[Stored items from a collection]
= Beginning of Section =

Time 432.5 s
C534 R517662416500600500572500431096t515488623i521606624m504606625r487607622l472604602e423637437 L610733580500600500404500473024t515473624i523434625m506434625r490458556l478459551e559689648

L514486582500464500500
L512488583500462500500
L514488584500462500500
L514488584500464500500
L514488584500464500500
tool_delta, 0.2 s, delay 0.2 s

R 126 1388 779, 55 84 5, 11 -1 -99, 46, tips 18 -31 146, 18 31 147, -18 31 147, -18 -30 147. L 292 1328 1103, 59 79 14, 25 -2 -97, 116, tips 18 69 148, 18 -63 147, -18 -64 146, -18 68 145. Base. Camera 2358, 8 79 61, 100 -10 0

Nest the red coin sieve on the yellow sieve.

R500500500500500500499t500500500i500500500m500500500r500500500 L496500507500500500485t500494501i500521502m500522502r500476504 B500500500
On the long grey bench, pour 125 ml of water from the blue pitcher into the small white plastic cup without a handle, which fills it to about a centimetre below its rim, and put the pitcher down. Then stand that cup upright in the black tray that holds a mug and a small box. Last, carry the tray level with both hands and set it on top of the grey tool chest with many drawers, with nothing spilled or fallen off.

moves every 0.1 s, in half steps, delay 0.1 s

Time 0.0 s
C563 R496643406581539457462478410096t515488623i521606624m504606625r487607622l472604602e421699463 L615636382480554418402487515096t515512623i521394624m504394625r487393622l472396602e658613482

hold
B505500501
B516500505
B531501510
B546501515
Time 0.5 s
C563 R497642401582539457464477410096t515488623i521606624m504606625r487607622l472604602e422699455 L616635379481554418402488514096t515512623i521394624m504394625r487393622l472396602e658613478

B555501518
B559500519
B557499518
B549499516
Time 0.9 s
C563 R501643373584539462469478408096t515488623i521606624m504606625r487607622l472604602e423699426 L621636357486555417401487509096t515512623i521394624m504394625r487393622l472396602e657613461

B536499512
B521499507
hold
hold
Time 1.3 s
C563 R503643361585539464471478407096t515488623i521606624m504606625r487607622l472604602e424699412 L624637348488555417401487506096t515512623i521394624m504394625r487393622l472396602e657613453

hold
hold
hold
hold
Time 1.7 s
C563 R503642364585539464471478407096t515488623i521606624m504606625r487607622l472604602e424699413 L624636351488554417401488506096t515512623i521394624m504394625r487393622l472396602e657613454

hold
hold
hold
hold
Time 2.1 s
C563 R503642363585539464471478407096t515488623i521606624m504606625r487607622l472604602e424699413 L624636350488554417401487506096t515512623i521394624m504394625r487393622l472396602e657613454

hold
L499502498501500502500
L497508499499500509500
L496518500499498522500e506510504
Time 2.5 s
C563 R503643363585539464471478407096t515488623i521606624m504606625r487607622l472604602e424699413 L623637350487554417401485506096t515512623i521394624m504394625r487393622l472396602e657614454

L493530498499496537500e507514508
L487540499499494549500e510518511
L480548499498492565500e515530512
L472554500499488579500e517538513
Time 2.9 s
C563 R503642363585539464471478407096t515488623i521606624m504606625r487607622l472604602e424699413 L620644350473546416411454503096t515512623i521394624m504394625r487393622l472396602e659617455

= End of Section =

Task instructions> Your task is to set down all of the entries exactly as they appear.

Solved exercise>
Time 432.5 s
C534 R517662416500600500572500431096t515488623i521606624m504606625r487607622l472604602e423637437 L610733580500600500404500473024t515473624i523434625m506434625r490458556l478459551e559689648

L514486582500464500500
L512488583500462500500
L514488584500462500500
L514488584500464500500
L514488584500464500500
tool_delta, 0.2 s, delay 0.2 s

R 126 1388 779, 55 84 5, 11 -1 -99, 46, tips 18 -31 146, 18 31 147, -18 31 147, -18 -30 147. L 292 1328 1103, 59 79 14, 25 -2 -97, 116, tips 18 69 148, 18 -63 147, -18 -64 146, -18 68 145. Base. Camera 2358, 8 79 61, 100 -10 0

Nest the red coin sieve on the yellow sieve.

R500500500500500500499t500500500i500500500m500500500r500500500 L496500507500500500485t500494501i500521502m500522502r500476504 B500500500
On the long grey bench, pour 125 ml of water from the blue pitcher into the small white plastic cup without a handle, which fills it to about a centimetre below its rim, and put the pitcher down. Then stand that cup upright in the black tray that holds a mug and a small box. Last, carry the tray level with both hands and set it on top of the grey tool chest with many drawers, with nothing spilled or fallen off.

moves every 0.1 s, in half steps, delay 0.1 s

Time 0.0 s
C563 R496643406581539457462478410096t515488623i521606624m504606625r487607622l472604602e421699463 L615636382480554418402487515096t515512623i521394624m504394625r487393622l472396602e658613482

hold
B505500501
B516500505
B531501510
B546501515
Time 0.5 s
C563 R497642401582539457464477410096t515488623i521606624m504606625r487607622l472604602e422699455 L616635379481554418402488514096t515512623i521394624m504394625r487393622l472396602e658613478

B555501518
B559500519
B557499518
B549499516
Time 0.9 s
C563 R501643373584539462469478408096t515488623i521606624m504606625r487607622l472604602e423699426 L621636357486555417401487509096t515512623i521394624m504394625r487393622l472396602e657613461

B536499512
B521499507
hold
hold
Time 1.3 s
C563 R503643361585539464471478407096t515488623i521606624m504606625r487607622l472604602e424699412 L624637348488555417401487506096t515512623i521394624m504394625r487393622l472396602e657613453

hold
hold
hold
hold
Time 1.7 s
C563 R503642364585539464471478407096t515488623i521606624m504606625r487607622l472604602e424699413 L624636351488554417401488506096t515512623i521394624m504394625r487393622l472396602e657613454

hold
hold
hold
hold
Time 2.1 s
C563 R503642363585539464471478407096t515488623i521606624m504606625r487607622l472604602e424699413 L624636350488554417401487506096t515512623i521394624m504394625r487393622l472396602e657613454

hold
L499502498501500502500
L497508499499500509500
L496518500499498522500e506510504
Time 2.5 s
C563 R503643363585539464471478407096t515488623i521606624m504606625r487607622l472604602e424699413 L623637350487554417401485506096t515512623i521394624m504394625r487393622l472396602e657614454

L493530498499496537500e507514508
L487540499499494549500e510518511
L480548499498492565500e515530512
L472554500499488579500e517538513
Time 2.9 s
C563 R503642363585539464471478407096t515488623i521606624m504606625r487607622l472604602e424699413 L620644350473546416411454503096t515512623i521394624m504394625r487393622l472396602e659617455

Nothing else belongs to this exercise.